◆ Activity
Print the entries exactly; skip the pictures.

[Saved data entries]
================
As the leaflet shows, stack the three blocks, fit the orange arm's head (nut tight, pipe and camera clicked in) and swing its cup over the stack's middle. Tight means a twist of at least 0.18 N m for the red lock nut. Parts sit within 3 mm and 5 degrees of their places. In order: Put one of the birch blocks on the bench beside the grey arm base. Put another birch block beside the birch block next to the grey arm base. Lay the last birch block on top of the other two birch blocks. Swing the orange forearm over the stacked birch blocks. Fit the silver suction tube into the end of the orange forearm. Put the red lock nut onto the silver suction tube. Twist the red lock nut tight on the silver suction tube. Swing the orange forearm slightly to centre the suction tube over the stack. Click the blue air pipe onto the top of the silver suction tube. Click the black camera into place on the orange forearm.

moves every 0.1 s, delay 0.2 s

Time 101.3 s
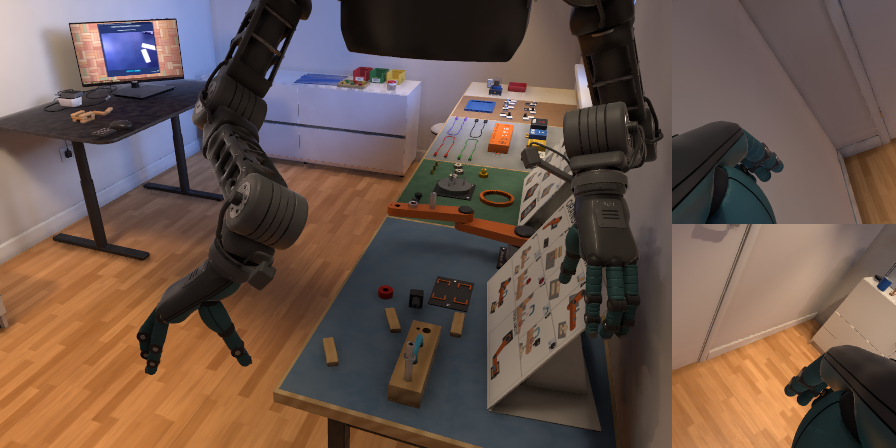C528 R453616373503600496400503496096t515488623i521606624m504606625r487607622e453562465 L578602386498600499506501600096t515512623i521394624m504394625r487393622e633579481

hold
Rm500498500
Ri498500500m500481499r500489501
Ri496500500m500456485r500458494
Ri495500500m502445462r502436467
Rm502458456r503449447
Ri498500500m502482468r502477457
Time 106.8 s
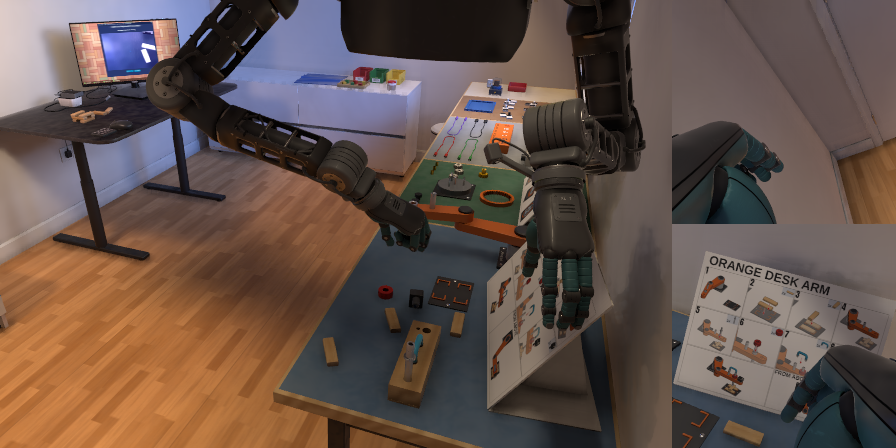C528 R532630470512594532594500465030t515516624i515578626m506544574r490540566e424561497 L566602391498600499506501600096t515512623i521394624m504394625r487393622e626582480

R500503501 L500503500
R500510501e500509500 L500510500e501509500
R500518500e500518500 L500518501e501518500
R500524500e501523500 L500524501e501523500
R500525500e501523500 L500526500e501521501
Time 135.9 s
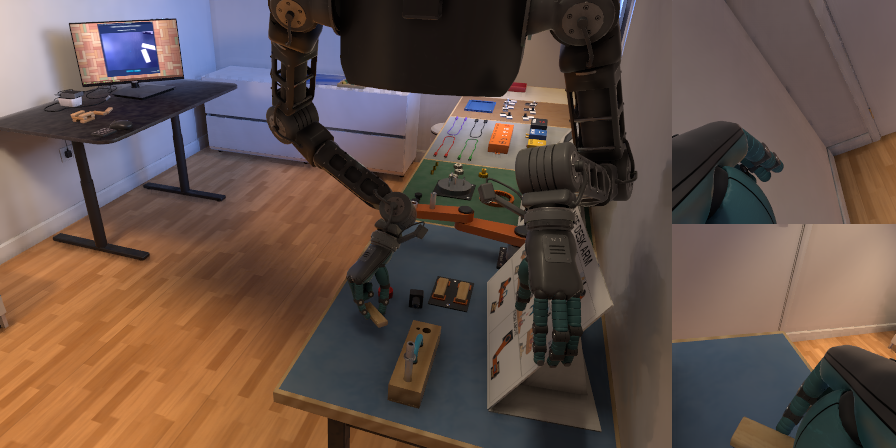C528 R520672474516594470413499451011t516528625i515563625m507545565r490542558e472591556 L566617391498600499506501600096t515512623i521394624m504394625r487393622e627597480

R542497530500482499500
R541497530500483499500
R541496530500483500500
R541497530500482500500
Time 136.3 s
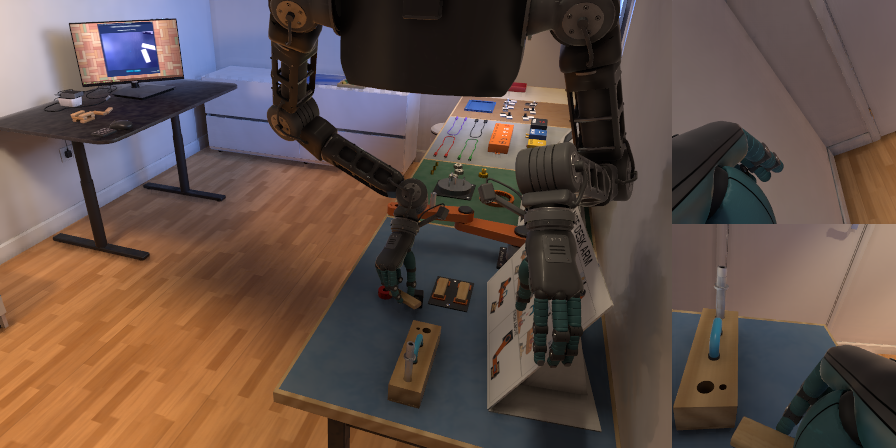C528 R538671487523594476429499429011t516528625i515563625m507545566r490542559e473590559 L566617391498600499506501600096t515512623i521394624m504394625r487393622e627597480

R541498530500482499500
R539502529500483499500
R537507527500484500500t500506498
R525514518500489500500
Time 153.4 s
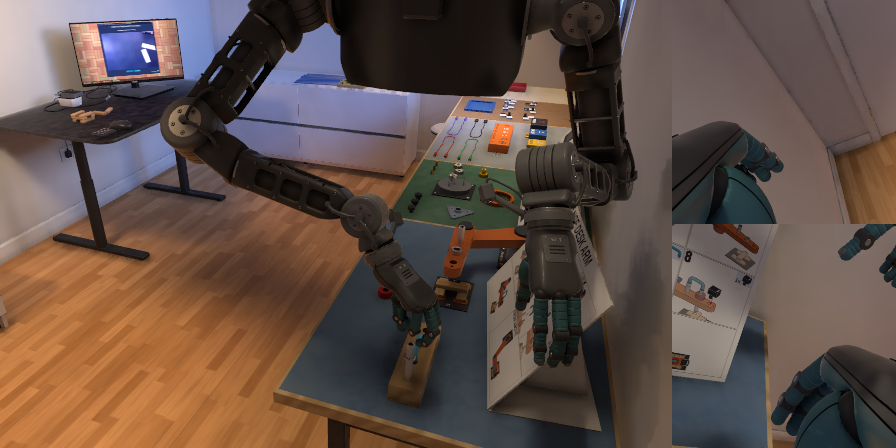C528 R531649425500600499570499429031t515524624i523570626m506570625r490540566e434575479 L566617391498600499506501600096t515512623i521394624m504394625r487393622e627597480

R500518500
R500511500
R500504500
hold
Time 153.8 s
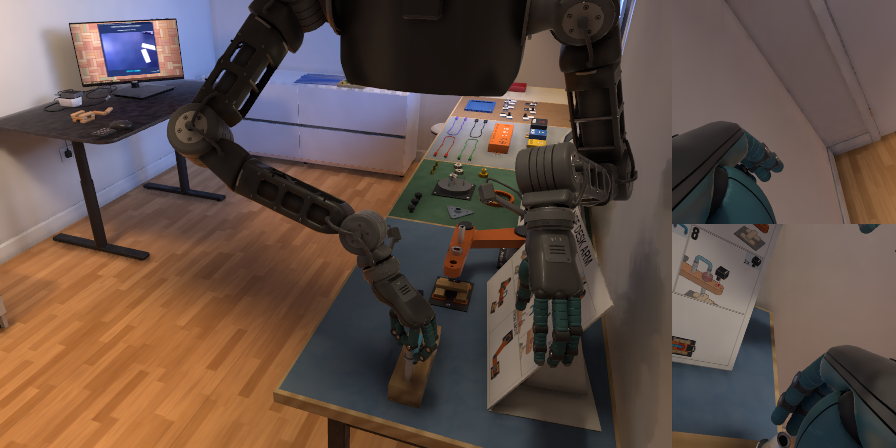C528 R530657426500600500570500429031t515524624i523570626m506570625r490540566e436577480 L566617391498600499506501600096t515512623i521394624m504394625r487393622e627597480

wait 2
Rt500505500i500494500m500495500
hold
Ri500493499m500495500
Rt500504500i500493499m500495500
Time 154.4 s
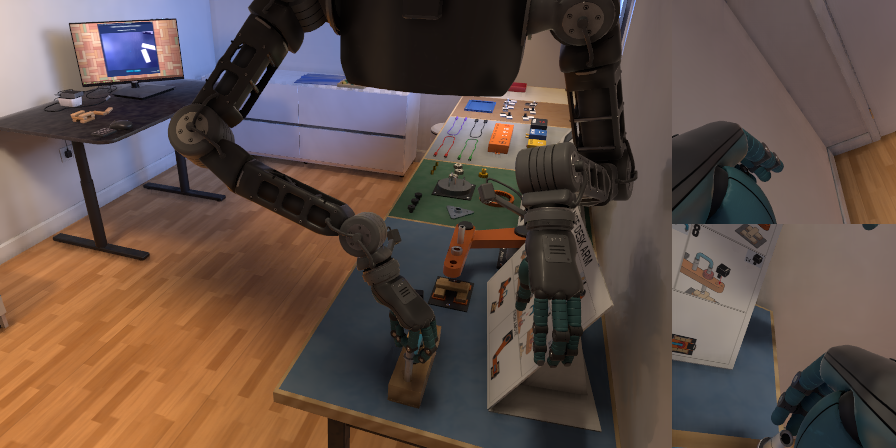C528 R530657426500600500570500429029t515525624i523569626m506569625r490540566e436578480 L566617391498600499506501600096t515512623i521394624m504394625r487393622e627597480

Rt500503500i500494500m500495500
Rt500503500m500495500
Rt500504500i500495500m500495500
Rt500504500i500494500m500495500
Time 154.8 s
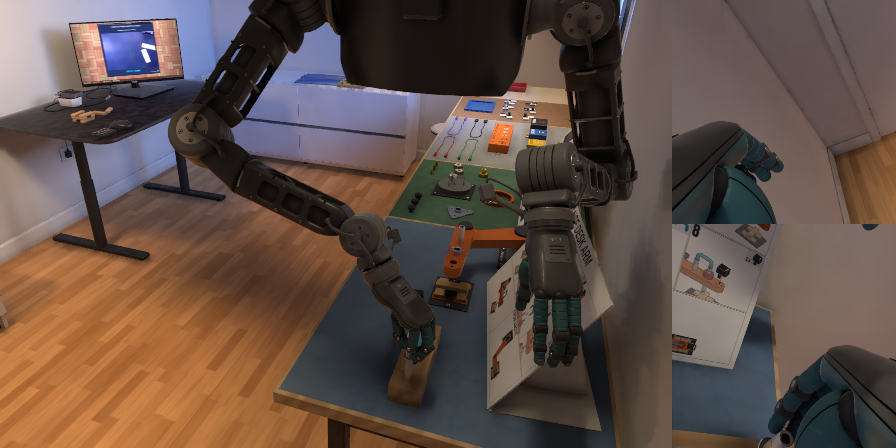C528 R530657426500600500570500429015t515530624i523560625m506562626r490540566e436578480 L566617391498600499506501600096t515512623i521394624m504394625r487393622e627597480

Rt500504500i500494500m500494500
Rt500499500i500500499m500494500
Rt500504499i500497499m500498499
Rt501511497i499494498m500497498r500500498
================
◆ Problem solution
As the leaflet shows, stack the three blocks, fit the orange arm's head (nut tight, pipe and camera clicked in) and swing its cup over the stack's middle. Tight means a twist of at least 0.18 N m for the red lock nut. Parts sit within 3 mm and 5 degrees of their places. In order: Put one of the birch blocks on the bench beside the grey arm base. Put another birch block beside the birch block next to the grey arm base. Lay the last birch block on top of the other two birch blocks. Swing the orange forearm over the stacked birch blocks. Fit the silver suction tube into the end of the orange forearm. Put the red lock nut onto the silver suction tube. Twist the red lock nut tight on the silver suction tube. Swing the orange forearm slightly to centre the suction tube over the stack. Click the blue air pipe onto the top of the silver suction tube. Click the black camera into place on the orange forearm.

moves every 0.1 s, delay 0.2 s

Time 101.3 s
C528 R453616373503600496400503496096t515488623i521606624m504606625r487607622e453562465 L578602386498600499506501600096t515512623i521394624m504394625r487393622e633579481

hold
Rm500498500
Ri498500500m500481499r500489501
Ri496500500m500456485r500458494
Ri495500500m502445462r502436467
Rm502458456r503449447
Ri498500500m502482468r502477457
Time 106.8 s
C528 R532630470512594532594500465030t515516624i515578626m506544574r490540566e424561497 L566602391498600499506501600096t515512623i521394624m504394625r487393622e626582480

R500503501 L500503500
R500510501e500509500 L500510500e501509500
R500518500e500518500 L500518501e501518500
R500524500e501523500 L500524501e501523500
R500525500e501523500 L500526500e501521501
Time 135.9 s
C528 R520672474516594470413499451011t516528625i515563625m507545565r490542558e472591556 L566617391498600499506501600096t515512623i521394624m504394625r487393622e627597480

R542497530500482499500
R541497530500483499500
R541496530500483500500
R541497530500482500500
Time 136.3 s
C528 R538671487523594476429499429011t516528625i515563625m507545566r490542559e473590559 L566617391498600499506501600096t515512623i521394624m504394625r487393622e627597480

R541498530500482499500
R539502529500483499500
R537507527500484500500t500506498
R525514518500489500500
Time 153.4 s
C528 R531649425500600499570499429031t515524624i523570626m506570625r490540566e434575479 L566617391498600499506501600096t515512623i521394624m504394625r487393622e627597480

R500518500
R500511500
R500504500
hold
Time 153.8 s
C528 R530657426500600500570500429031t515524624i523570626m506570625r490540566e436577480 L566617391498600499506501600096t515512623i521394624m504394625r487393622e627597480

wait 2
Rt500505500i500494500m500495500
hold
Ri500493499m500495500
Rt500504500i500493499m500495500
Time 154.4 s
C528 R530657426500600500570500429029t515525624i523569626m506569625r490540566e436578480 L566617391498600499506501600096t515512623i521394624m504394625r487393622e627597480

Rt500503500i500494500m500495500
Rt500503500m500495500
Rt500504500i500495500m500495500
Rt500504500i500494500m500495500
Time 154.8 s
C528 R530657426500600500570500429015t515530624i523560625m506562626r490540566e436578480 L566617391498600499506501600096t515512623i521394624m504394625r487393622e627597480

Rt500504500i500494500m500494500
Rt500499500i500500499m500494500
Rt500504499i500497499m500498499
Rt501511497i499494498m500497498r500500498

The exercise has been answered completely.